From fb22aa74b9fb68afc4aecb107442965cdab0394a Mon Sep 17 00:00:00 2001
From: Yin Li <liyin@xiaomi.com>
Date: Wed, 6 Dec 2017 22:19:38 +0800
Subject: [PATCH] Mace GPU memory sharing optimization

---
 mace/core/operator.h                  |   9 ++-
 mace/core/tensor.h                    |  27 +++++--
 mace/core/workspace.cc                |  30 +++++++-
 mace/core/workspace.h                 |   8 +-
 mace/examples/mace_run.cc             |   3 +
 mace/proto/mace.proto                 |   3 +
 mace/python/tools/BUILD               |   9 +++
 mace/python/tools/memory_optimizer.py | 102 ++++++++++++++++++++++++++
 tools/validate_gcn.sh                 |  17 +++--
 9 files changed, 193 insertions(+), 15 deletions(-)

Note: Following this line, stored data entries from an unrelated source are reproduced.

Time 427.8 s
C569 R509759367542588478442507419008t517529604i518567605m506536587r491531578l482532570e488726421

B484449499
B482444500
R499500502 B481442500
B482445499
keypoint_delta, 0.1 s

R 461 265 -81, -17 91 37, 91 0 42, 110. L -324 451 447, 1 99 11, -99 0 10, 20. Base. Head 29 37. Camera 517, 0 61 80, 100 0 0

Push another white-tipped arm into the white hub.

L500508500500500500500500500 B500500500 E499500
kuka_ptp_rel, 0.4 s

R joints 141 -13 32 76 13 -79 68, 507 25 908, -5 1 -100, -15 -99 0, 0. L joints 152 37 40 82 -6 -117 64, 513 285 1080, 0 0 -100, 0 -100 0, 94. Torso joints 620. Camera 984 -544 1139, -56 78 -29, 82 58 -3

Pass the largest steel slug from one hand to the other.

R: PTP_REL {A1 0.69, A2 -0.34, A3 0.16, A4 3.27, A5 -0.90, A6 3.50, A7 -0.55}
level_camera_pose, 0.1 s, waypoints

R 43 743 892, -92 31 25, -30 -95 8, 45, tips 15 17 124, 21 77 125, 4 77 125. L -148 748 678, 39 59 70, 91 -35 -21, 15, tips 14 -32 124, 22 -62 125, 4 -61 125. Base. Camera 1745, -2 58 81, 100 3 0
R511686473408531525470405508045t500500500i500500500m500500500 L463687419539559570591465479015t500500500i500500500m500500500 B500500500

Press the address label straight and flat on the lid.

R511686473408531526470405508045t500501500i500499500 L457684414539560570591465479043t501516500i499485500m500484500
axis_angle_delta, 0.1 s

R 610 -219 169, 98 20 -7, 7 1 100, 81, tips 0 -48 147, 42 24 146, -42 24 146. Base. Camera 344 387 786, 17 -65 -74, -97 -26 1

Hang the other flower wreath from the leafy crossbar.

 create mode 100644 mace/python/tools/memory_optimizer.py
diff --git a/mace/core/operator.h b/mace/core/operator.h
index 137a2e1a..4cd52fb3 100644
--- a/mace/core/operator.h
+++ b/mace/core/operator.h
@@ -91,8 +91,13 @@ class Operator : public OperatorBase {
     }
 
     for (const string &output_str : operator_def.output()) {
-      outputs_.push_back(MACE_CHECK_NOTNULL(ws->CreateTensor(
-          output_str, GetDeviceAllocator(D), DataTypeToEnum<T>::v())));
+      if (ws->HasTensor(output_str)) {
+        Tensor *found_tensor = ws->GetTensor(output_str);
+        outputs_.push_back(ws->GetTensor(output_str));
+      } else {
+        outputs_.push_back(MACE_CHECK_NOTNULL(ws->CreateTensor(
+            output_str, GetDeviceAllocator(D), DataTypeToEnum<T>::v())));
+      }
     }
   }
   virtual bool Run() override = 0;
diff --git a/mace/core/tensor.h b/mace/core/tensor.h
index 2af45d6c..94f95228 100644
--- a/mace/core/tensor.h
+++ b/mace/core/tensor.h
@@ -199,14 +199,20 @@ class Tensor {
       size_ = size;
       MACE_CHECK(data_ == nullptr, "Buffer must be unmapped before resize");
 
-      if (is_image_) {
-        alloc_->DeleteImage(buffer_);
-      } else {
+      if (is_image_ && !image_shape_.empty()) {
+        MACE_ASSERT(image_shape_.size() == 2
+                        && image_shape_[0] >= image_shape[0]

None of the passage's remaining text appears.